Yesterday I went to the London Fashion and Textile Museum with my Grate Frend, Beatriz. We went to see the Kaffe Fassett exhibition. She had never heard of him, which I found a bit strange as all knitters and patchworkers and needlepointers in the UK will know his innovative and colour-soaked work. Anyway, it was a lovely show – unfortunately it finishes tomorrow, so you will have to be quick to see it.
I took some pictures, but flash wasn’t permitted (understandably) so my photos are a bit murky. There was plenty of his work on display including his paintings which I think I have only seen reproduced in his books up to now.
What was interesting to me, however, as a raging egotist, was Beatriz’s comment that his work is like mine. I think it is probably the other way round. He has been a huge influence on me, and still is, I think. Since I came across his first book Glorious Knitting at an impressionable age, I haven’t been able to resist a yellow background:
His work has always been highly decorative, with detail being one of the main design elements:
I love these little crocheted and beaded caps he seems to be doing now.
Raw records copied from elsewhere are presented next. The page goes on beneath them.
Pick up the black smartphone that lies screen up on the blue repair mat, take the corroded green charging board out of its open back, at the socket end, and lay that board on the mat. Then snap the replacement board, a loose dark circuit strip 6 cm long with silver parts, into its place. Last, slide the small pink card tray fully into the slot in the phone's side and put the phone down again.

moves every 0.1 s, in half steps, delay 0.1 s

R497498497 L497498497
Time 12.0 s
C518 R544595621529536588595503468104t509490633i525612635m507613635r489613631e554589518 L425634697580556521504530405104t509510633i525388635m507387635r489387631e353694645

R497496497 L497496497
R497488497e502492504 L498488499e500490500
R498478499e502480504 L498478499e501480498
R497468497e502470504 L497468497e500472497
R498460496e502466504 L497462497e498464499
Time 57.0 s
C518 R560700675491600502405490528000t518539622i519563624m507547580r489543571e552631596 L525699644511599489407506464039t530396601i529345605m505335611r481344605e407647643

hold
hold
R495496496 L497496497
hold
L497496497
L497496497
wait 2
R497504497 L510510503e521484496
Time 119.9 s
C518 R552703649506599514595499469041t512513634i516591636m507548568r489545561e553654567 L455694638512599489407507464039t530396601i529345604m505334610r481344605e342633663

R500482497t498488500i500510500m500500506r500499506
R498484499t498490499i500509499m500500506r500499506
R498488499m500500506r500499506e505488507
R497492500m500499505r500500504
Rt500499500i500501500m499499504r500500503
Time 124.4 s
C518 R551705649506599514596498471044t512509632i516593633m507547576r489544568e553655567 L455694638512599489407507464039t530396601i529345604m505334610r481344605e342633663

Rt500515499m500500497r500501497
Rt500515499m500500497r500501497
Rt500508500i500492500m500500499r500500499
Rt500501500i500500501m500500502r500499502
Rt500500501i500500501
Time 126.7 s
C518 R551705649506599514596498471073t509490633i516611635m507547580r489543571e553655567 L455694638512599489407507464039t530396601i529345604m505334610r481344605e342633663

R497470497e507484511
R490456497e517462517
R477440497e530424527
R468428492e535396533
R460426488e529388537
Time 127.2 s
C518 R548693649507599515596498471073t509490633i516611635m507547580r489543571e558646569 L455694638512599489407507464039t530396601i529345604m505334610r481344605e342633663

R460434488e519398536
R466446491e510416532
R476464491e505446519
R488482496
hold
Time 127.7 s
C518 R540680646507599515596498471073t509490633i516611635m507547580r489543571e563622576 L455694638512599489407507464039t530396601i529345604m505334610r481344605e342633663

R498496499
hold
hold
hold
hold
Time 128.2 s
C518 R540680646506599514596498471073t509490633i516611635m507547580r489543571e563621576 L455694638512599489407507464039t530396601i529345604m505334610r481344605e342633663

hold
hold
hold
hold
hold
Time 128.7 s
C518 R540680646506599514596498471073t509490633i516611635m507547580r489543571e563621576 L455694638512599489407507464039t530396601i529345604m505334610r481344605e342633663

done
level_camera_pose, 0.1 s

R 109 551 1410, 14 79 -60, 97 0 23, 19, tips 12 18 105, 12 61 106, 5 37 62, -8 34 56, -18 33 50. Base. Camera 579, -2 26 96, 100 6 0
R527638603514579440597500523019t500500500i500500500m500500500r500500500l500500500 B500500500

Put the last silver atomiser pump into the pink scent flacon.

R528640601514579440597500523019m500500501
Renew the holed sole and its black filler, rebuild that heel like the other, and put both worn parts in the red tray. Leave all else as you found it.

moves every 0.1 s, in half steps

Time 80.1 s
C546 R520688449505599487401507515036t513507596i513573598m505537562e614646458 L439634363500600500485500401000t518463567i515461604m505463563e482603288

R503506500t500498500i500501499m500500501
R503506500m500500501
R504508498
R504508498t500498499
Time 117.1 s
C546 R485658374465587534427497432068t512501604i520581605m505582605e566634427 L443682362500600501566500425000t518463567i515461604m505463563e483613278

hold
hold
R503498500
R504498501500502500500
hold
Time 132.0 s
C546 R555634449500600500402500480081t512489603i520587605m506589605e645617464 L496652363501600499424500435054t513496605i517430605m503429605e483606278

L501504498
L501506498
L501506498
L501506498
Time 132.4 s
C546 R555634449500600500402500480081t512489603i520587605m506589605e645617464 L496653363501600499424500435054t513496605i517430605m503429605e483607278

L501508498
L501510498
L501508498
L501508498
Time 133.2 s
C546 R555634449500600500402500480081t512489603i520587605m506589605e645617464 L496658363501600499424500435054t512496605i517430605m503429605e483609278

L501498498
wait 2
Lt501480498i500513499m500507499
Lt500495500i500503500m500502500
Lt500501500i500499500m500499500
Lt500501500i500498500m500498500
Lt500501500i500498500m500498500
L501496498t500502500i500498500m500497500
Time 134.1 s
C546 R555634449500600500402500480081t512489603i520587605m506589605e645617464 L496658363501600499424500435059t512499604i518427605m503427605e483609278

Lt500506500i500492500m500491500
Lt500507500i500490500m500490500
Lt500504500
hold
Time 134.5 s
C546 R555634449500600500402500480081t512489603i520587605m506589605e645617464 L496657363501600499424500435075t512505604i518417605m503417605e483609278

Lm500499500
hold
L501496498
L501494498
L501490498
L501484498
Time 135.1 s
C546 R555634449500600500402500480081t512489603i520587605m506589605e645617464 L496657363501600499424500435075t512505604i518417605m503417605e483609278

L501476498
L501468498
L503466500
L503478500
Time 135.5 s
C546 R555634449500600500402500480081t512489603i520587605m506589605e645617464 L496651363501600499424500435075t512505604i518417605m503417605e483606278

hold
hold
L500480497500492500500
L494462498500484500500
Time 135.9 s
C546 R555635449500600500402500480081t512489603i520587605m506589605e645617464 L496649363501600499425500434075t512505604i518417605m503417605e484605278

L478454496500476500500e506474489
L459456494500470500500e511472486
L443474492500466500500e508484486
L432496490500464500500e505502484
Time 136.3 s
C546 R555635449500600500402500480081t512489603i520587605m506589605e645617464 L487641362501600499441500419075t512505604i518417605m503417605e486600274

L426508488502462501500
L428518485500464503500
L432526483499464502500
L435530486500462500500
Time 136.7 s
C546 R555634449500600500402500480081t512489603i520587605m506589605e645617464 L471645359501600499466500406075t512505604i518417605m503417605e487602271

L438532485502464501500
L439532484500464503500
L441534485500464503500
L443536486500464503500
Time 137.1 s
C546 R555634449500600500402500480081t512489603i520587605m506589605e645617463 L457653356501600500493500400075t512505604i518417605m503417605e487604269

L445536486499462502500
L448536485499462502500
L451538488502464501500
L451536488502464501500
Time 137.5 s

But I think that what I mainly got from him was something about pattern. I remember going to a lecture by him in Bath years ago and taking away one thing he said which was that if you repeat something, even a mistake, it will look deliberate and like part of a pattern. This has saved me on a number of occasions:
Pattern making, particularly with beads, is a huge part of my work.
Finally, he gave me what he gave lots of women in the eighties and nineties, a freedom with colour. Again, I remember reading in one of his books that one red is difficult to work with, but ten reds are easy and give a vaguely faded feel to a piece. I have used this a lot in my work. Firstly lots of red which I love, and secondly lots of variations on a colour in one piece of work:
I’m not sure if you can still get this pencil print, but it is exactly how I feel about red, pink and orange. This is why I will never be a really trendy embroiderer. I cannot do that bleached out, stripped back stuff. I think colour is life. I have taken to wearing bright red lipstick in my fifties just for the hell of it and life really changes. I had a friend who said that if every woman in the country were given an Estee Lauder Parallel Red lipstick we could do without assertiveness courses altogether.
Confidence with colour marks Kaffe Fassett’s work and I think I owe him a real debt for that.
PS. Naturally I bought his autobiography in the tiny shop. I got it home to find it was an autographed copy which was a delight. On reading it, however, I discover his birth name was Frank. I seriously don’t think he would have gone so far called Frank Fassett. Kaffe, by the way, comes from a children’s book about Ancient Egypt that he loved.